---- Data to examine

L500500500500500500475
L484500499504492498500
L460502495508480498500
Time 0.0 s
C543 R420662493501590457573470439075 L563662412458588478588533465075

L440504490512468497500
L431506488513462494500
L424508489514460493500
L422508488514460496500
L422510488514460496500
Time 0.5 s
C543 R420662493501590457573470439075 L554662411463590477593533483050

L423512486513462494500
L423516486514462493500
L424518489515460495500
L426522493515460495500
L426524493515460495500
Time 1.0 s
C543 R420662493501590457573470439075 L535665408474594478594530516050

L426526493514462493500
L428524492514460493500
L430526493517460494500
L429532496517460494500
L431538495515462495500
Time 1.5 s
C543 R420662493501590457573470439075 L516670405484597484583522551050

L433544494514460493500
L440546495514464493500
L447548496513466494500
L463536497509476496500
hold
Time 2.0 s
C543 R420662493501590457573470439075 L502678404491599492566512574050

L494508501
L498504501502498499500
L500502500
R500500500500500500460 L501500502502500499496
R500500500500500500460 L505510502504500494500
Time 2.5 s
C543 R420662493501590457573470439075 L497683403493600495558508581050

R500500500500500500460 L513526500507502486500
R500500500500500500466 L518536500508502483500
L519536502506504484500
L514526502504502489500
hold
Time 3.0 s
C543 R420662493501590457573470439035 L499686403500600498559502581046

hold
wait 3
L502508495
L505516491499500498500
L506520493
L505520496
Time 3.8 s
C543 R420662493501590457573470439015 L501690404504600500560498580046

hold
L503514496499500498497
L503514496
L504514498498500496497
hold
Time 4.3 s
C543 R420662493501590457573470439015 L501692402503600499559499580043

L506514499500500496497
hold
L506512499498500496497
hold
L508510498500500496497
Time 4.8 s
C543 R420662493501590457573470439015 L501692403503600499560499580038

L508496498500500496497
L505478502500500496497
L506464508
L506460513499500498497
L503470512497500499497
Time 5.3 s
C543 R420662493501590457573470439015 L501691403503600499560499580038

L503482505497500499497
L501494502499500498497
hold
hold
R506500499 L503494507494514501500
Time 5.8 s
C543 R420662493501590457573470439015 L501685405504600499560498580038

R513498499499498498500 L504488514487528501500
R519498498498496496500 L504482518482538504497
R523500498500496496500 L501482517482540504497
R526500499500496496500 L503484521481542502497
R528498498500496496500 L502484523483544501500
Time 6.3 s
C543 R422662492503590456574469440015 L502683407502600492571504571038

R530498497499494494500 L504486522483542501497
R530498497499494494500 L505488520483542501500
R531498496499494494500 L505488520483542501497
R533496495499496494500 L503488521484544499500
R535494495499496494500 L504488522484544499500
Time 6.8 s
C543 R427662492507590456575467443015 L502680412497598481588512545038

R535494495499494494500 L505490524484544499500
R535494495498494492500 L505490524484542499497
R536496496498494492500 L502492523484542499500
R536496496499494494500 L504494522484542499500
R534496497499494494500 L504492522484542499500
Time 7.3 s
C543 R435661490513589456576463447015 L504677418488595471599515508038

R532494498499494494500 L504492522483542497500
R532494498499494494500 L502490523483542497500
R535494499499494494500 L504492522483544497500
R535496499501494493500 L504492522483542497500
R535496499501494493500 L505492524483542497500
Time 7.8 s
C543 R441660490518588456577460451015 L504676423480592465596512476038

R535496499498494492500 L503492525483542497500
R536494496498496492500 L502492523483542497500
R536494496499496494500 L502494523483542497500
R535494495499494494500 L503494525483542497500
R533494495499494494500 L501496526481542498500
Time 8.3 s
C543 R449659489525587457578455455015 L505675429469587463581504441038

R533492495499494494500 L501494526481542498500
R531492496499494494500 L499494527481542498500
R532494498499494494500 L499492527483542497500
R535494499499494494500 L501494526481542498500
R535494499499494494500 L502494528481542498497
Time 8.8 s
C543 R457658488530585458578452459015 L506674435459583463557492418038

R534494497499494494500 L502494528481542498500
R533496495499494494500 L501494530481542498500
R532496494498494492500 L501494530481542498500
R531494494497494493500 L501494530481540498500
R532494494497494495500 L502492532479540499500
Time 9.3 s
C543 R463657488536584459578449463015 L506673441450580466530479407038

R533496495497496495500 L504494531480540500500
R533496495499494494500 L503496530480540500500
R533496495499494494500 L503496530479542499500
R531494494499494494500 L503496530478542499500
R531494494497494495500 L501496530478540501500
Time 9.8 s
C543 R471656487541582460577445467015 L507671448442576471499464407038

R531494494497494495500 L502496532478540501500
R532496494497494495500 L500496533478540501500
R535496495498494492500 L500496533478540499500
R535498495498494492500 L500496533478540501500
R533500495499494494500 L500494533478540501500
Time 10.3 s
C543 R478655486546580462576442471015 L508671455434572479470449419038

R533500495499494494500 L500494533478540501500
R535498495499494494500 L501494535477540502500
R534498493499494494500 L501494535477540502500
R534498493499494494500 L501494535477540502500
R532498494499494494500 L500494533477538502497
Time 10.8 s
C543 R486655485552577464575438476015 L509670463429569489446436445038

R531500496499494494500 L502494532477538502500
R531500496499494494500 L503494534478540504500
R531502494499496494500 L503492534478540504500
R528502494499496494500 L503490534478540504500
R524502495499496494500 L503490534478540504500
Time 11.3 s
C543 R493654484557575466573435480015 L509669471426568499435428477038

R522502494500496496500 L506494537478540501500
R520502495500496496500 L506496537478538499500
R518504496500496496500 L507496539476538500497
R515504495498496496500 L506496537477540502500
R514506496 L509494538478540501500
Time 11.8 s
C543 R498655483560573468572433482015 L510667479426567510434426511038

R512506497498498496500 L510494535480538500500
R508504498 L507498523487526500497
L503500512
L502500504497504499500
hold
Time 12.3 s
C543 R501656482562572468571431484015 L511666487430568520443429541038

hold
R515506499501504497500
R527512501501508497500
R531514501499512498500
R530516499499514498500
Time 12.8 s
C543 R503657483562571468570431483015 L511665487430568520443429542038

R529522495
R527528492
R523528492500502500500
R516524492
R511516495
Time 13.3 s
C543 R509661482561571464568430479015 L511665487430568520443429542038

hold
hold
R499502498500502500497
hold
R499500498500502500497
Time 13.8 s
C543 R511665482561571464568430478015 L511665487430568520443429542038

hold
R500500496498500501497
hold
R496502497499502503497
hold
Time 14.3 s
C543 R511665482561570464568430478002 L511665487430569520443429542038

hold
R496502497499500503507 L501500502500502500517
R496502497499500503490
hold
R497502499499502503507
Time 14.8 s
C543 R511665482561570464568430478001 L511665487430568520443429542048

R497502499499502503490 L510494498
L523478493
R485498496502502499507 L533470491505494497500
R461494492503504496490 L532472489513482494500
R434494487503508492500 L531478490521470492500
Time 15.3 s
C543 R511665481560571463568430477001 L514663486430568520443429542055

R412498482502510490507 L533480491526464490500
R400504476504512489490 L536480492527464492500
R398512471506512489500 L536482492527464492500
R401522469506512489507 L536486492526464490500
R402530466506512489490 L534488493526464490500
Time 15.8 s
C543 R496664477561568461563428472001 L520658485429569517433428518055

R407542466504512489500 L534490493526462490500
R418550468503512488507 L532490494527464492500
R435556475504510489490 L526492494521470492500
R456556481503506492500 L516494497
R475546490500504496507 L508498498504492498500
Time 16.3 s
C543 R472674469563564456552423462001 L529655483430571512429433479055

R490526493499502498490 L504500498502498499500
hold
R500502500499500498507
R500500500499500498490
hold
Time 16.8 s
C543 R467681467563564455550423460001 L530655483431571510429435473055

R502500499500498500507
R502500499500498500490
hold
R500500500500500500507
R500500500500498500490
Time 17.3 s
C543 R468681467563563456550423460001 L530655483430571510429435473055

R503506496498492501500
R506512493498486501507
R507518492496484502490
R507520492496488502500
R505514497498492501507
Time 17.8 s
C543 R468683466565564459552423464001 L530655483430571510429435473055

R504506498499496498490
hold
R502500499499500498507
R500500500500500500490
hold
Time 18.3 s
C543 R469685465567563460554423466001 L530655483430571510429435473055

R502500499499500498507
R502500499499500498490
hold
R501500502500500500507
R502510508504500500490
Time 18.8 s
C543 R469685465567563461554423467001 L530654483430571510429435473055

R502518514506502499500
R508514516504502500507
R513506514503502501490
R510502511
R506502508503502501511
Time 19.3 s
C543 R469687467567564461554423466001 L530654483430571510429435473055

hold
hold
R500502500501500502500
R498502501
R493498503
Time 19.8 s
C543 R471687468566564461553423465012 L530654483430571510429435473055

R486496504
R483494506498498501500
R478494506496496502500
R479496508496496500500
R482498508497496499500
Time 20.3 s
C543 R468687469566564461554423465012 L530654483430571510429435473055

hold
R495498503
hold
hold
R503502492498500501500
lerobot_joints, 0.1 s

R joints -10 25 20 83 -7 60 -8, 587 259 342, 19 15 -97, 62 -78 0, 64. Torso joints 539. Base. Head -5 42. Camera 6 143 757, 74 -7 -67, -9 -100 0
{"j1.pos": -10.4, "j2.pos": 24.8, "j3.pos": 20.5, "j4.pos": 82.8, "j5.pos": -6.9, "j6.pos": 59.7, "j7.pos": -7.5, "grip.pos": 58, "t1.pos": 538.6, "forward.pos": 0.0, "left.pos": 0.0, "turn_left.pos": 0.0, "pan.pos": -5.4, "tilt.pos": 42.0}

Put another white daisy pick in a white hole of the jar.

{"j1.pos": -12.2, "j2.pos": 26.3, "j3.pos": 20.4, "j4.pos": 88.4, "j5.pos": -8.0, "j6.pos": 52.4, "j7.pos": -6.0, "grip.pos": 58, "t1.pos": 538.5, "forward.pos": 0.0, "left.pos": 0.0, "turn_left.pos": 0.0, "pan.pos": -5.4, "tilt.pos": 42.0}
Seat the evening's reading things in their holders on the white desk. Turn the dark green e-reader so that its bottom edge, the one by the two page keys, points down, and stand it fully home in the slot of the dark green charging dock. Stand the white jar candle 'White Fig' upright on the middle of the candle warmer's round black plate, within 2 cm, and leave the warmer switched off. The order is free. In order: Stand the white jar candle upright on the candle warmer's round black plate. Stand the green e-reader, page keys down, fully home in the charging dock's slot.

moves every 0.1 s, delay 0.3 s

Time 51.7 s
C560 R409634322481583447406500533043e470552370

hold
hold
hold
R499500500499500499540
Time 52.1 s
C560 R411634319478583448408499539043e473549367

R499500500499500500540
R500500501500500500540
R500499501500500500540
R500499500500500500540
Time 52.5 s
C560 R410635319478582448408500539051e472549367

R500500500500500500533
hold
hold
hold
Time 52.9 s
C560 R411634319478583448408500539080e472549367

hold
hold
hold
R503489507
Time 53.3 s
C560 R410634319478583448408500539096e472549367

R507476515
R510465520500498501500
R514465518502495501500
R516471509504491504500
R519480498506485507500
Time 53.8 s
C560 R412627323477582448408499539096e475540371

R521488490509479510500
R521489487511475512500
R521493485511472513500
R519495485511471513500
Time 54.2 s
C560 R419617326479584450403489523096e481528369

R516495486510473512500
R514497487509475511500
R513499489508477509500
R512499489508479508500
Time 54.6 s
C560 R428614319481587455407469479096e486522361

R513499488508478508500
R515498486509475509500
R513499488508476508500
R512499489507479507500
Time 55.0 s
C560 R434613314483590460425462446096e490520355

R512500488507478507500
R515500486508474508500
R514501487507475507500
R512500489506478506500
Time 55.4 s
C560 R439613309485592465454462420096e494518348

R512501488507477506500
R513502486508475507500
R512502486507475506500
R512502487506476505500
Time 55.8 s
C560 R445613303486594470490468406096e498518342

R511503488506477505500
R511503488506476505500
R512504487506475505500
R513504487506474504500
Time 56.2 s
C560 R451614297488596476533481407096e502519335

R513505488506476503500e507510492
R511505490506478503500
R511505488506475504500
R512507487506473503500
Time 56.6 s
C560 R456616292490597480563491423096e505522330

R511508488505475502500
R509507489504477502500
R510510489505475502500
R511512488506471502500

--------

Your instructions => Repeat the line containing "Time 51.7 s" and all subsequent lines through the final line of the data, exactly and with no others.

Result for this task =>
Time 51.7 s
C560 R409634322481583447406500533043e470552370

hold
hold
hold
R499500500499500499540
Time 52.1 s
C560 R411634319478583448408499539043e473549367

R499500500499500500540
R500500501500500500540
R500499501500500500540
R500499500500500500540
Time 52.5 s
C560 R410635319478582448408500539051e472549367

R500500500500500500533
hold
hold
hold
Time 52.9 s
C560 R411634319478583448408500539080e472549367

hold
hold
hold
R503489507
Time 53.3 s
C560 R410634319478583448408500539096e472549367

R507476515
R510465520500498501500
R514465518502495501500
R516471509504491504500
R519480498506485507500
Time 53.8 s
C560 R412627323477582448408499539096e475540371

R521488490509479510500
R521489487511475512500
R521493485511472513500
R519495485511471513500
Time 54.2 s
C560 R419617326479584450403489523096e481528369

R516495486510473512500
R514497487509475511500
R513499489508477509500
R512499489508479508500
Time 54.6 s
C560 R428614319481587455407469479096e486522361

R513499488508478508500
R515498486509475509500
R513499488508476508500
R512499489507479507500
Time 55.0 s
C560 R434613314483590460425462446096e490520355

R512500488507478507500
R515500486508474508500
R514501487507475507500
R512500489506478506500
Time 55.4 s
C560 R439613309485592465454462420096e494518348

R512501488507477506500
R513502486508475507500
R512502486507475506500
R512502487506476505500
Time 55.8 s
C560 R445613303486594470490468406096e498518342

R511503488506477505500
R511503488506476505500
R512504487506475505500
R513504487506474504500
Time 56.2 s
C560 R451614297488596476533481407096e502519335

R513505488506476503500e507510492
R511505490506478503500
R511505488506475504500
R512507487506473503500
Time 56.6 s
C560 R456616292490597480563491423096e505522330

R511508488505475502500
R509507489504477502500
R510510489505475502500
R511512488506471502500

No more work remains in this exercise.